The Vortex Evolution duology comprises The Quantum Elbow and Storm Pilgrim. A third book, Quantum Heritage, is currently being written, so the series will eventually become a trilogy.
__—— The Quantum Elbow : ...follows the fortunes of Terry Gadson, a light aircraft accident investigator, who invents a device known as a Quantum Elbow – used in pairs or larger arrays these ‘QE’ devices are a new engine technology – it is much CHEAPER than rocket technology!. By the time the invention is revealed, Terry is an old man, so his small firm, Gadson Aviation, employs a young protege, Jack Bachelor, to concentrate on Earth orbital business – launching and maintaining satellites and clearing space-junk left over from the rocket era. Available for Kindle from Amazon, US$2.60.

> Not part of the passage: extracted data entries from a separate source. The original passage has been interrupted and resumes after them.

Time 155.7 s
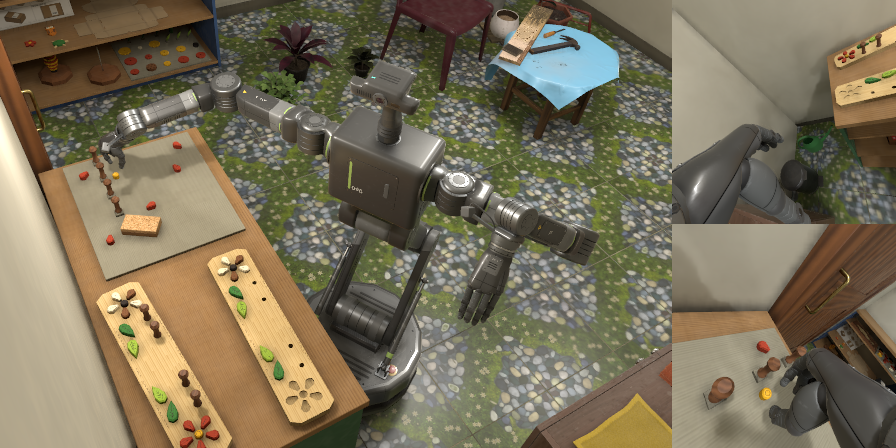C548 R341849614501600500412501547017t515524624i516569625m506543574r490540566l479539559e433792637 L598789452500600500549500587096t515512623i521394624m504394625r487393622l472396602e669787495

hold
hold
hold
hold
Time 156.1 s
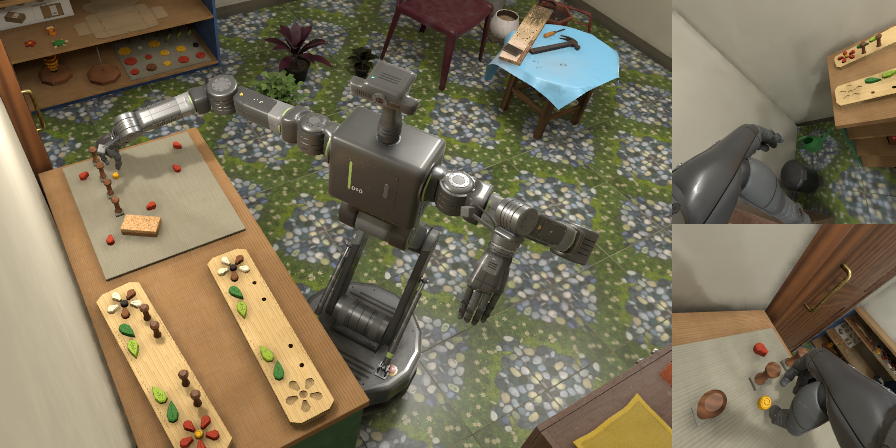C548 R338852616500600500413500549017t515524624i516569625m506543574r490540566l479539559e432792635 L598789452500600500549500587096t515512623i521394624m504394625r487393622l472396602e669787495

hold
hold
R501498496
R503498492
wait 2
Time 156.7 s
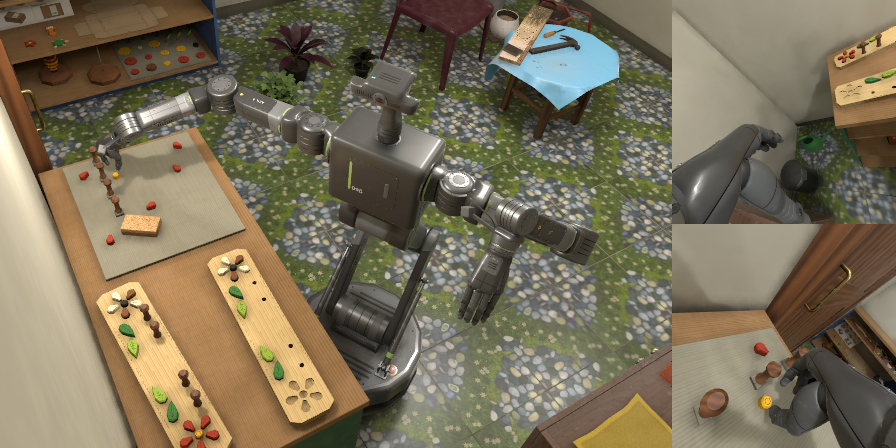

__—— Storm Pilgrim : Joe Bachelor (son of Jack Bachelor) inherits Gadson Aviation and improves QE drives, then invents new QE devices to allow aerospace agencies’ long-cherished dream of human settlement of other worlds to slowly proceed. Joe develops the radial qeser (a cutting tool) and the q-box transport device, which comes in 3 sizes: Radial, for domestic-size displacements; Diametric (later known as a d-box) for commercial use; and Double-diametric for industrial use. This allows interstellar settlers to avoid building roads. Joe and his wife Brenda have no children, and understand that off-world settlement will take many working lifetimes. They secretly bequeath Gadson Aerospace to a colleague’s granddaughter, Annabelle Bennett, who is just 12 at the end of Pilgrim. Available for Kindle from Amazon, US$2.60.
__—— Quantum Heritage : This will be the third book in the Vortex Evolution series, but is still in the creation process as at January 2021.
The third book follows Anna Bennett about 20 years later, as the 20-year patent protection on q-boxes expires on Earth. Anna is an engineer at Gadson Aerospace on Earth, overseeing maintenance and repairs. She has helped the Bachelors make several small QE advances during the patent period for the q-box, including a diametric qeser – not very good as a cutting tool, but making all d-boxes technically simpler.
Aerospace agencies are considering settlement of a second world, now that settler world Hyacinth has a stable economy, several small villages, and is approaching self-sufficiency. Joe and Brenda Bachelor are getting old and want to retire, taking a deeper interest in ‘politics’ – such as it is on a world with only small villages – to better influence the growth of the settler world. Anna inherits Gadson Aerospace, now wholly managed from Hyacinth, so goes to live there to continue the Bachelors’ work.
Over time, Anna develops a d-box suitable for mining – on asteroids in zero-G with no troublesome vortex implosion problems. Hyacinth’s sun, Parvasol, has its own asteroid belt, plenty of M-class asteroids. The system grows from tiny to fairly industrial-scale, when Earth demands similar equipment so that their own asteroid belt can be mined. But Hyacinth is too small to provide that at the scale Earth demands.
Anna is consulted often on aspects of village site preparations on a new world, drawing on experience with 4 settlements on Hyacinth. Some improvements, but Gadson Aerospace is no longer the only provider of QE interstellar transport, and settling new worlds is a huge challenge. Earth’s main problem is over-population but, despite settlers trying to help solve their problems, population continues to increase. Settler worlds will continue to be small-scale while Earth’s industrial-scale remains its biggest problem as well as its main strength.